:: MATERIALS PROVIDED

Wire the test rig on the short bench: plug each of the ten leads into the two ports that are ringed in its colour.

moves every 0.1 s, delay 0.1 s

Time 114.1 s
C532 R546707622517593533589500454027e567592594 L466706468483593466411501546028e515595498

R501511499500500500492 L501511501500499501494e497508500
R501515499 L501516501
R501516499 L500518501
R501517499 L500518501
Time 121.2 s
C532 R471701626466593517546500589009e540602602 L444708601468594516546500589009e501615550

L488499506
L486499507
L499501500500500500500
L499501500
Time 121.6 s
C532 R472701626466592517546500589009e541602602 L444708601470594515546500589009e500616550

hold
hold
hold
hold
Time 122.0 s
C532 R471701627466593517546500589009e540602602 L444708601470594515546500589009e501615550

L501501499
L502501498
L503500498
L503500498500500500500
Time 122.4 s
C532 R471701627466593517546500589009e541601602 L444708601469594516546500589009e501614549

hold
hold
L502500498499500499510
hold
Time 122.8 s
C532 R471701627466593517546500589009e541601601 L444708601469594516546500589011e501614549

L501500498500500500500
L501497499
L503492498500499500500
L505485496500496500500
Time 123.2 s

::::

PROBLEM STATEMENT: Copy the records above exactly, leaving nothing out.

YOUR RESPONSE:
Wire the test rig on the short bench: plug each of the ten leads into the two ports that are ringed in its colour.

moves every 0.1 s, delay 0.1 s

Time 114.1 s
C532 R546707622517593533589500454027e567592594 L466706468483593466411501546028e515595498

R501511499500500500492 L501511501500499501494e497508500
R501515499 L501516501
R501516499 L500518501
R501517499 L500518501
Time 121.2 s
C532 R471701626466593517546500589009e540602602 L444708601468594516546500589009e501615550

L488499506
L486499507
L499501500500500500500
L499501500
Time 121.6 s
C532 R472701626466592517546500589009e541602602 L444708601470594515546500589009e500616550

hold
hold
hold
hold
Time 122.0 s
C532 R471701627466593517546500589009e540602602 L444708601470594515546500589009e501615550

L501501499
L502501498
L503500498
L503500498500500500500
Time 122.4 s
C532 R471701627466593517546500589009e541601602 L444708601469594516546500589009e501614549

hold
hold
L502500498499500499510
hold
Time 122.8 s
C532 R471701627466593517546500589009e541601601 L444708601469594516546500589011e501614549

L501500498500500500500
L501497499
L503492498500499500500
L505485496500496500500
Time 123.2 s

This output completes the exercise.